容器はフタ付きだと乾きにくく、芽出しが安定します。
ステップ3 芽出し(ペーパー法)
容器を25〜30℃で保ち、毎日一度はフタを開けて空気を入れ替えます。
ペーパーは湿っているけれど水が浮かない程度が最適です。
数日で白い根が2〜3ミリ顔を出したら播種の合図です。
根が伸びすぎると傷つきやすいので、見つけ次第、土へ移してあげます。
ステップ4 用土と容器を整える
発芽直後は病気に弱いため、未使用の市販「種まき用培土」を使うと安全です。
水はけと保水のバランスがよく、肥料分が少なめなので根張りがきれいに進みます。
容器はセルトレイや7.5〜9センチのポットが扱いやすく、底穴から余分な水が抜けるものを選びます。土は軽く詰める程度にし、強く押し固めないことがポイントです。
ステップ5 播き方と温度・水分管理
鉛筆の先で深さ5ミリほどの穴をあけ、発根した種を根が下向きになるようにそっと置き、薄く覆土します。
1カ所に2粒まいて後で元気な方を残すと安心です。
播種後は霧吹きで全体を湿らせ、容器をラップや育苗ドームで覆って保湿します。
発芽に最適な地温は25〜28℃です。
家にある発泡スチロール箱に入れて保温したり、日中は日向、夜は室内の暖かい場所に移したりして温度の波を小さく保つと成功率が上がります。
芽が出たら覆いを外し、過湿にならないように切り替えます。
ステップ6 発芽後の管理(徒長防止と水やり、そっとの追肥)
芽が出たら最優先は光です。
日当たりの良い窓辺で毎日たっぷり光を当て、鉢を時々回して均一に当たるようにします。
水やりは土の表面が乾いてから、鉢底から少ししみ出る程度をゆっくり与えます。
いつも湿った状態だと根が弱り、立枯れの原因になります。
本葉が2〜3枚になった頃、土の上にごく少量の緩効性の化成肥料を置くか、
少しだけ有機肥料をすき込むと苗がしっかりしてきます。
与えすぎは軟弱徒長を招くため、控えめに様子を見ながら行うのがコツです。
ステップ7 間引き・鉢上げ・順化
双葉が開いたら、生育のそろわない株は早めに間引き、1穴1本にします。
根が容器いっぱいに回り始めたら、土を崩しすぎないように9センチ程度のポットへ鉢上げします。

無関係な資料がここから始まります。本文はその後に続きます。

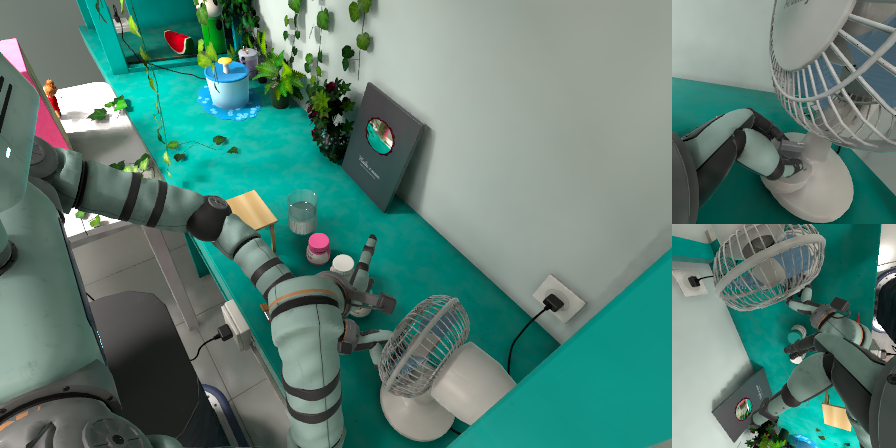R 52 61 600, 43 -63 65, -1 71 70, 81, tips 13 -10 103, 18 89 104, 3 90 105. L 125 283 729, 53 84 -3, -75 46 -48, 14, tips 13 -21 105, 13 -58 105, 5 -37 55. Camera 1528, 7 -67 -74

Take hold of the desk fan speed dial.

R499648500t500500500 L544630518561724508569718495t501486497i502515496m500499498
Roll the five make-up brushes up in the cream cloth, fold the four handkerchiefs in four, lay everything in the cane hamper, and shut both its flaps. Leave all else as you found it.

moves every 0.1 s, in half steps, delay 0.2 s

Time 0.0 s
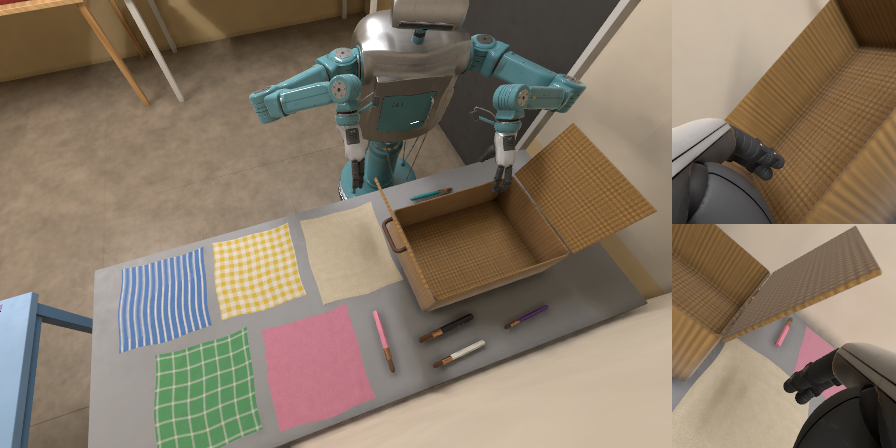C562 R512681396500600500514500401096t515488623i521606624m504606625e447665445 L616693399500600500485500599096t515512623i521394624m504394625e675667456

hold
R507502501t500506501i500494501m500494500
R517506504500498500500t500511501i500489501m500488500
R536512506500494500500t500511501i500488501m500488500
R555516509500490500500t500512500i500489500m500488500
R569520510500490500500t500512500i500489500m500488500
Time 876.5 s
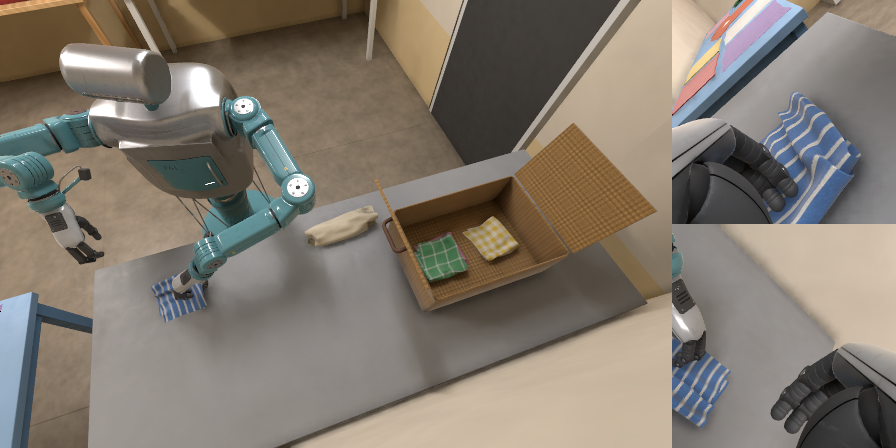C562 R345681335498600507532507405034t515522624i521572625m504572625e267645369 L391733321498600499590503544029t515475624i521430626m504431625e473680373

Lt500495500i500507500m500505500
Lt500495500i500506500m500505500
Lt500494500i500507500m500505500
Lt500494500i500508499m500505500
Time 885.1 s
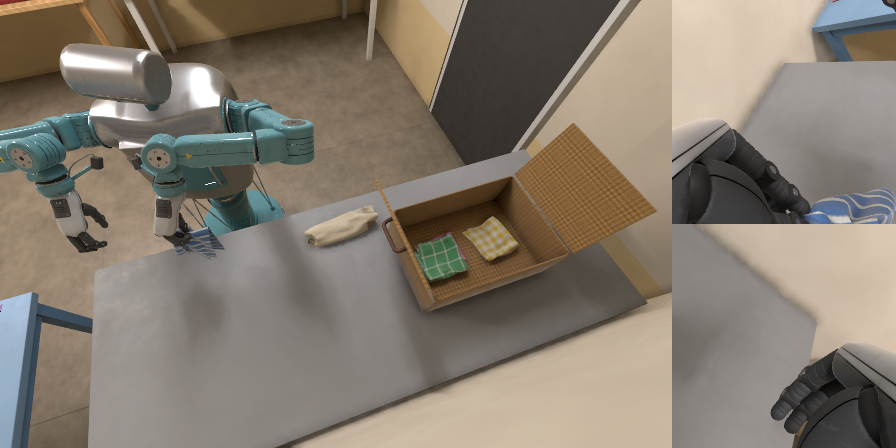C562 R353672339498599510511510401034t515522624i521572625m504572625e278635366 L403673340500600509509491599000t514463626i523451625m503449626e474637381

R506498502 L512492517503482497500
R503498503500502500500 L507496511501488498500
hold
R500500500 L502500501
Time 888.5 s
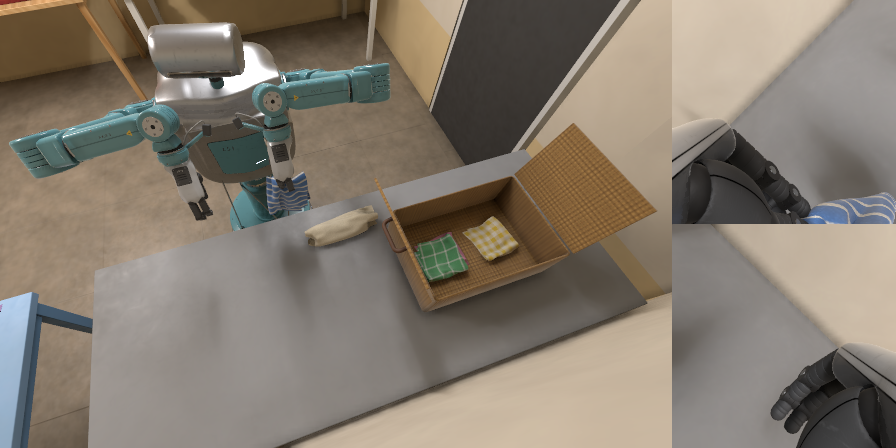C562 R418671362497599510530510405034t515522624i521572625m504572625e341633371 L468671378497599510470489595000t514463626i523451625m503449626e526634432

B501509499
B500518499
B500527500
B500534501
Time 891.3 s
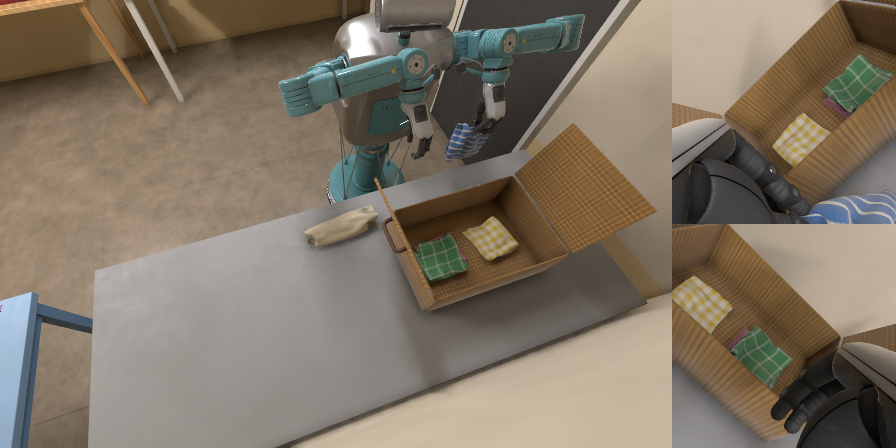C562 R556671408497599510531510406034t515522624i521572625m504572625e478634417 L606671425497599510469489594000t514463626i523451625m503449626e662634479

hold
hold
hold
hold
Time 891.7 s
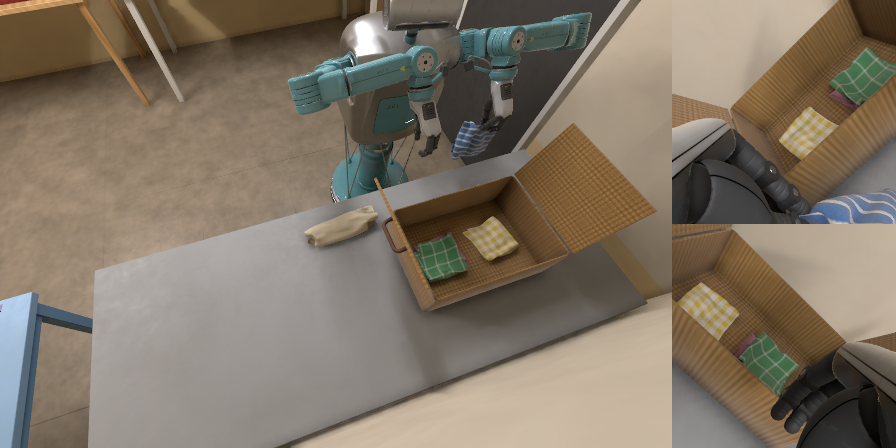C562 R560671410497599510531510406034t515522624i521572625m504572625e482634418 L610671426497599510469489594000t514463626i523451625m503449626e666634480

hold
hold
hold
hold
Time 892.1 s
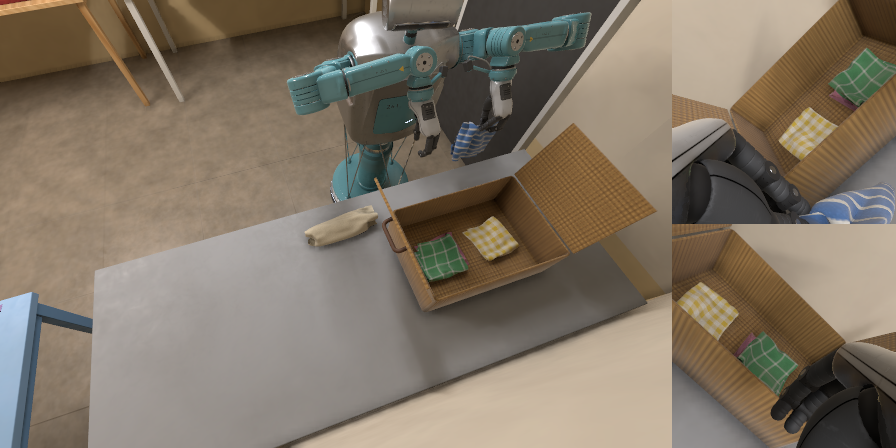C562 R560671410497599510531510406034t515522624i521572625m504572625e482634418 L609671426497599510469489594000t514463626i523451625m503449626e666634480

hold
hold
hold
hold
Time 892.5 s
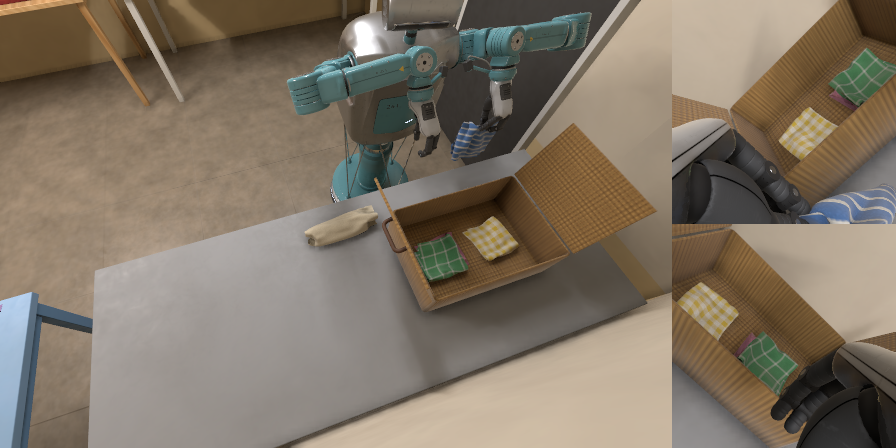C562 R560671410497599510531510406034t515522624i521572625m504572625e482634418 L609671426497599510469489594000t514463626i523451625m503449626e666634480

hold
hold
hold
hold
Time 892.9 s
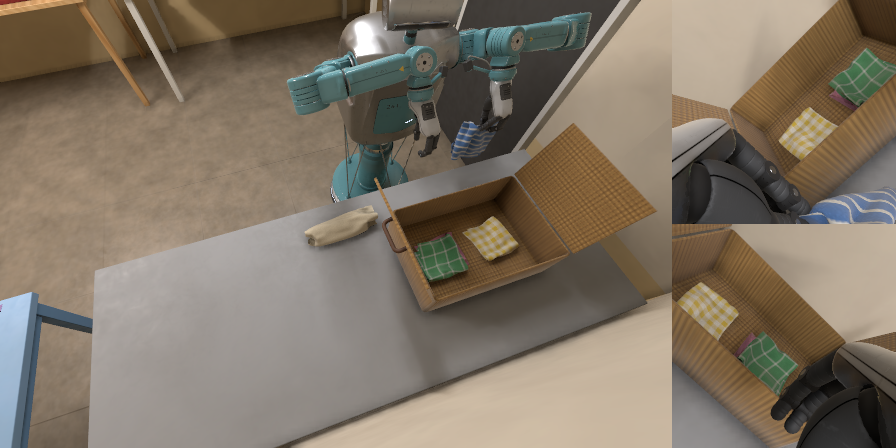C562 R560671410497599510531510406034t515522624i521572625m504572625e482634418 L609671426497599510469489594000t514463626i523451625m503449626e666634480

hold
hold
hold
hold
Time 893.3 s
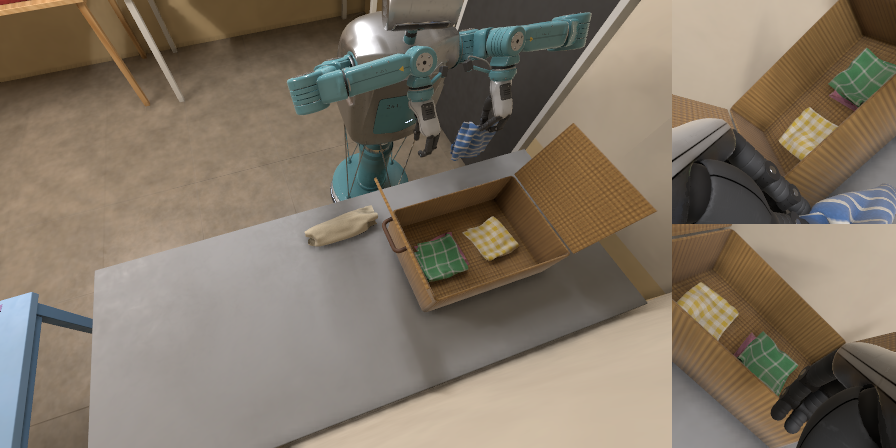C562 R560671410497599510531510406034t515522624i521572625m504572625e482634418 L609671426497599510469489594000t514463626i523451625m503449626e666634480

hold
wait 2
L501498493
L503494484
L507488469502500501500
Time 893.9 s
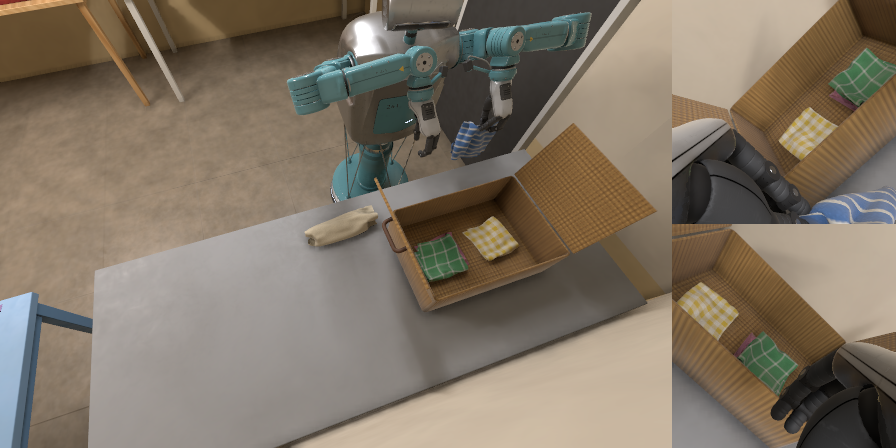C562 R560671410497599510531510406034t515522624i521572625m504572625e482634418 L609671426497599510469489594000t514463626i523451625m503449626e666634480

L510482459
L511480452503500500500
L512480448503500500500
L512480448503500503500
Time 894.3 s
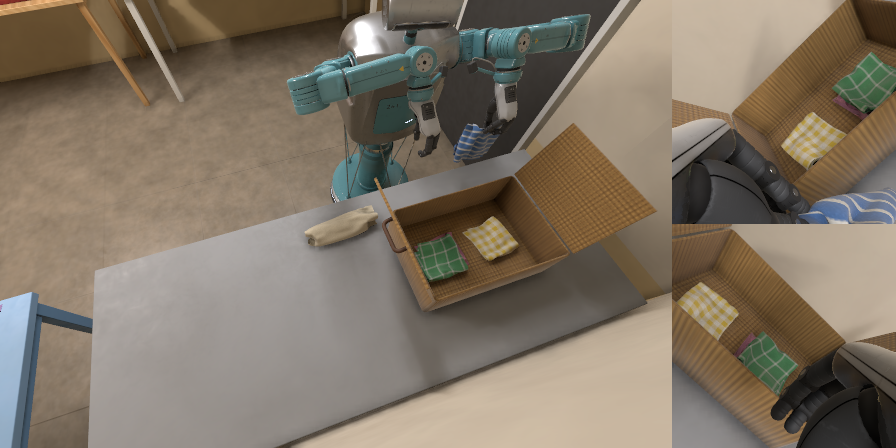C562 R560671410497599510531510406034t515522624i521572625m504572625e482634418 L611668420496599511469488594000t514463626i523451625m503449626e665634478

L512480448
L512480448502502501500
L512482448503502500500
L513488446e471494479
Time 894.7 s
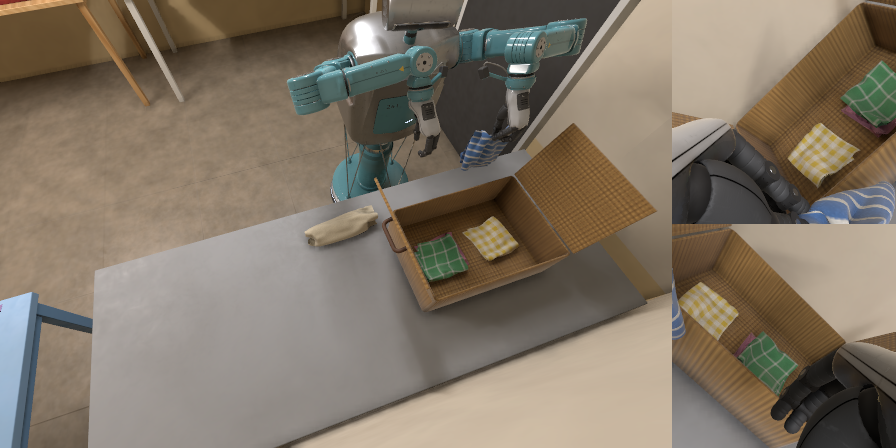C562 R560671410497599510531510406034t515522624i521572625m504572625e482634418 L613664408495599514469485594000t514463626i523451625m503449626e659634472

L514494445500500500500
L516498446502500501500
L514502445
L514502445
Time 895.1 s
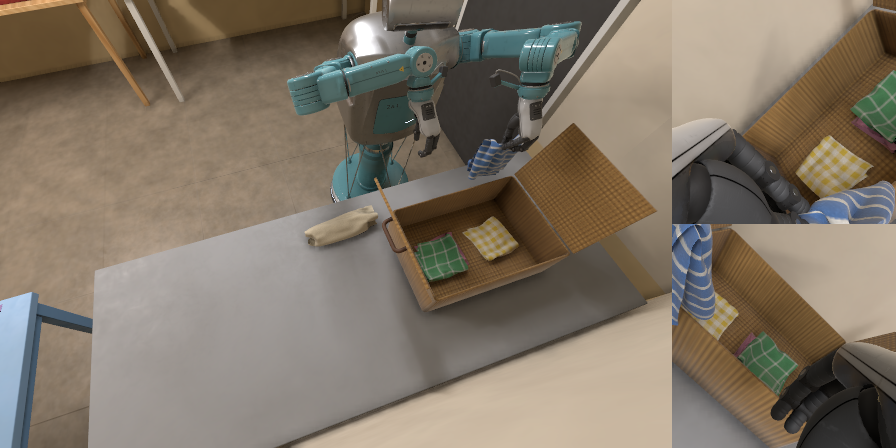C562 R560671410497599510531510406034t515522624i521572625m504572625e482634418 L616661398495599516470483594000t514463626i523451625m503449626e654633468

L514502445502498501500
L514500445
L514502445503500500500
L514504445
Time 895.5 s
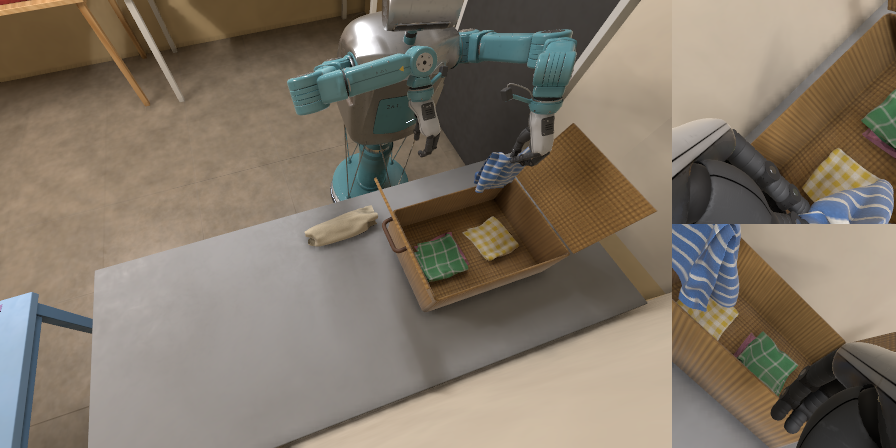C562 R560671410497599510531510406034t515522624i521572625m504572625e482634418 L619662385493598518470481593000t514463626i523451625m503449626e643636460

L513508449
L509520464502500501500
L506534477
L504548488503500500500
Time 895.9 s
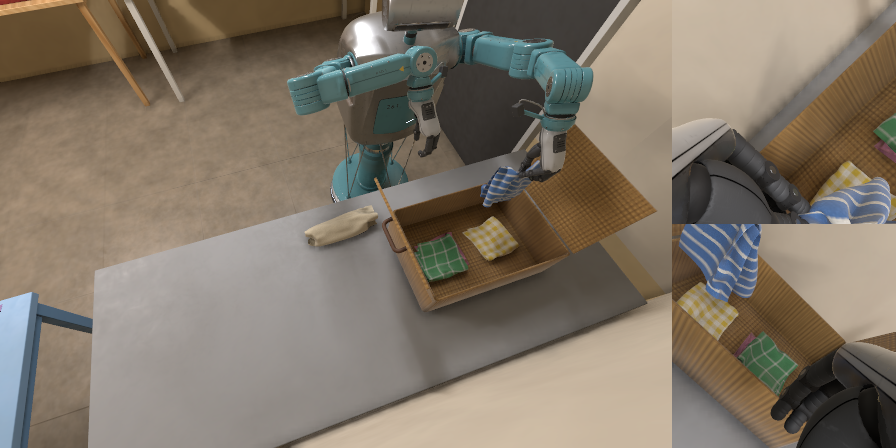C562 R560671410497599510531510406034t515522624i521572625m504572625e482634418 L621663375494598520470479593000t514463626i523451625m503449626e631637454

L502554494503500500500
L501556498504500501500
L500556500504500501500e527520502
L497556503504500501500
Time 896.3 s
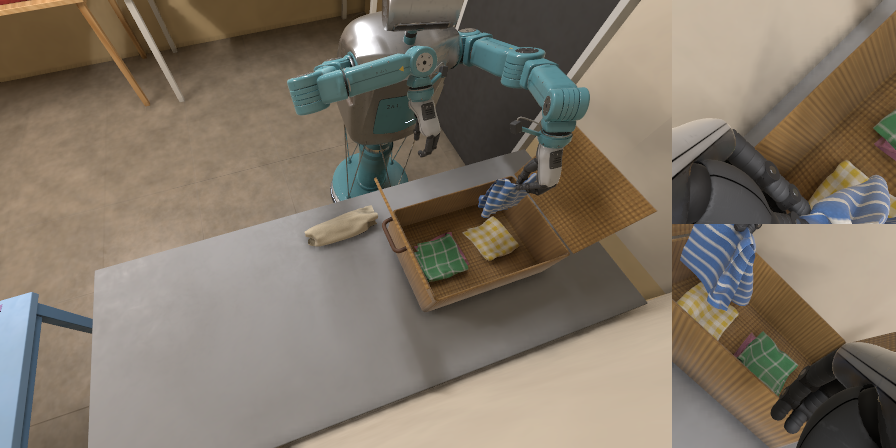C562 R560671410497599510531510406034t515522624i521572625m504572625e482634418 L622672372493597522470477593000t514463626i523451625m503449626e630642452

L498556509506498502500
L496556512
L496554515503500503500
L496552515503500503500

植え付け深さは元の位置を保ち、茎を土に埋めすぎないようにします。
畑に出す1〜2週間前から、日中は屋外の明るい半日陰、夜は室内という具合に少しずつ外気に慣らします。
夜間の最低気温が13℃以上、地温が15℃を安定して超えた頃、草丈15〜20センチで本葉8〜10枚程度のタイミングが定植の目安です。
栽培管理について
ステップ1 水やりのリズムをつかむ
唐辛子は乾燥に強い一方で、育ち盛りの時期には水を欲しがります。
基本は土の表面が乾いたらたっぷり与えることです。
常に湿らせすぎると根が弱りやすくなるので、指で土を触って湿り気を確かめながら水やりのタイミングを決めましょう。
ステップ2 追肥をはじめるタイミング
植え付けから2〜3週間ほど経ち、新しい葉がよく伸び始めたら追肥をスタートします。
茎の周りに軽く溝を掘り、化成肥料やにおいの少ない有機肥料を少量まいて土となじませると、根に負担をかけずに栄養を吸収させられます。
定期的に2〜3週間おきに少しずつ足してあげると、花や実が長く楽しめます。
ステップ3 摘心で株をコンパクトに整える
一番花が咲いた頃に、その少し上で茎を摘む「摘心」をすると、枝数が増えて実のつきが良くなります。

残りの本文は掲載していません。